Demystifying Database Connection Pools in AWS Lambda Functions

It’s a common practice in traditional applications to maintain a pool of ready-to-use database connections, instead of creating one from scratch every time a piece of code needs to talk to the database. But what happens if you do the same in Lambda functions? Each function is separate from the other & cannot share the pool. How do connection pools behave then? Are they even required? How should you size them? This article aims to explore these questions & explain in detail how database connection pools behave in Lambda functions.

Say you have a Node.js Lambda function talking to a MySQL database. Here’s how you’ll create a DB connection pool in this case:

pool = mysql.createPool({
    host     : 'host',
    database : 'database',
    user     : 'user',
    password : 'password'

First of all, you should always put this pool creation code outside of the function’s handler method. The handler is what is called for every invocation of your function. Since you don’t want the pool to be recreated every time, you put its code outside the handler. Any code outside the handler is only run once, when the Lambda service provisions a container to run your function in response to an incoming request. So creating the pool once at initialization & sharing it among all invocations of the function (that reach this particular container/instance), makes perfect sense!

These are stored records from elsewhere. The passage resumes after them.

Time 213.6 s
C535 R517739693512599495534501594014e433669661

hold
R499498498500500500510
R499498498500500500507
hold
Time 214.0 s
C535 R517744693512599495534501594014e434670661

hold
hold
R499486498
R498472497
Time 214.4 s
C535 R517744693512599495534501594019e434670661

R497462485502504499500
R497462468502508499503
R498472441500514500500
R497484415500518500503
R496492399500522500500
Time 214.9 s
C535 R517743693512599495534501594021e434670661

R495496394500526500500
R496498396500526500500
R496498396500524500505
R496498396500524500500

When a request comes in for a function, a new instance of that function’s container is created, initialized & the handler invoked. If another request comes in for the same function while this instance is busy serving the first request, a new instance of the function’s container is created, initialized & the handler invoked. If however, an instance has finished serving a request & is idle when another request happens to come in, a new instance is not created. The existing idle instance’s handler is invoked with the new request.

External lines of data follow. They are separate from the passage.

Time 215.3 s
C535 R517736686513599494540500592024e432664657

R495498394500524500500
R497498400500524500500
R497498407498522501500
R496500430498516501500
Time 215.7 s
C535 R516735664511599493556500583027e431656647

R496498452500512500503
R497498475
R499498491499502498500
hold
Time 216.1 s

So if you create a connection pool at the initialization stage of an instance of a function, it’s shared by all requests handled by that instance, as shown below:

So a single pool can end up serving thousands of requests one at a time. Set the max connection limit of the pool based on the DB’s capacity to handle simultaneous connections & the expected traffic to your Lambda functions. A simplified calculation of this number would go something like this: If your database can handle 100 connections at a time & you expect enough incoming traffic to keep 10 instances of 1 Lambda function running concurrently (& you only have 1 Lambda function in your application), then the pool size should be 100/10 = 10.